她笑着说,“哦,这就用不着你担心了。我想拉克伦要是知道我身上流着苏格兰人的血,说不定会有多高兴呢。”
☆☆☆
“喏,她又来了一封信,”雷纳德把信封扔在拉克伦面前的桌子上。
“还是和以前一样的内容?”拉克伦问。
“没错。”
拉克伦无奈地叹了口气。尼莎对他结婚一事一直耿耿于怀,她曾经哭喊着求他不要到英格兰去找妻子。拉克伦曾试着跟她解释,说他们结合是不可能的,他要是娶了她,就好比是娶了自己的妹妹一样。可尼莎不吃这一套,她说她能弄到拉克伦需要的钱,她一定要让拉克伦改变主意。
拉克伦来谢灵·克罗斯才两个星期,尼莎的信就追来了。以后又接连不断地收到了十来封,每封信都大同小异。信里尼莎诉说了对拉克伦的思念,恳求他回家,说她已经弄到他们所需的所有钱财。但对钱的来源,她只字不提。
不用说,她肯定是在撒谎!拉克伦想。她怎么可能弄到那么多钱呢!她是以为只有自己才最爱拉克伦,不想让另外的女人把他抢走!而且,即便她真能弄到那些钱,拉克伦也不会娶她。他已经找到了自己的心上人,他太爱她了。即便那心上人一无所有,他也一定要娶她。
拉克伦只看了尼莎寄来的第一封信。他当时只觉得心烦意乱,因为尼莎太不切实际,太想入非非了,这简直有些让他……
肉麻。后来的信件他就让两个堂兄弟全权处理了。当然,对他俩来说,这也不是个轻松的活计,因为信太多了。
“这封信你也不准备回是吗?”看着拉克伦连瞥都懒得瞥一眼那信的样子,雷纳德好奇地问。
“有这个必要吗?我们明天就要回去了。但愿她看到我的新婚妻子就会死了这条心。”拉克伦无奈地嘀咕着。
“她肯定不会高兴的。”雷纳德提醒他。
“那我就管不着了。不过慢慢她会习惯的。”
“你可别太乐观了,尼莎可不是盏省油的灯。”雷纳德笑着警告他。
“不,她会接受金白的,她会希望我们过得好的——否则的话,她只好去西部的赤布里底群岛,同她叔叔住在一起了。”

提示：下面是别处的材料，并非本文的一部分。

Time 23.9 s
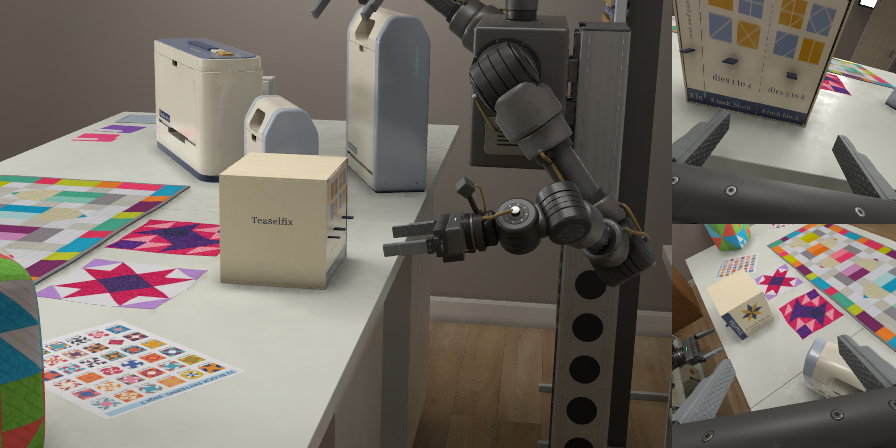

那天晚上,金白利闷闷不乐,一副心事重重的样子。拉克伦不知道这是尼莎的信给她带来的不快,还是她想到明天就要嫁到苏格兰高地去,而感到有些紧张和不安。拉克伦摇摇头,不禁笑着感慨起女人的多愁善感来。他看着金白利,忍不住温柔地问了-句:“怎么了,亲爱的?你是不是改变主意了?要是那样,我先把你带回克瑞格勒,让你想清楚了再说?”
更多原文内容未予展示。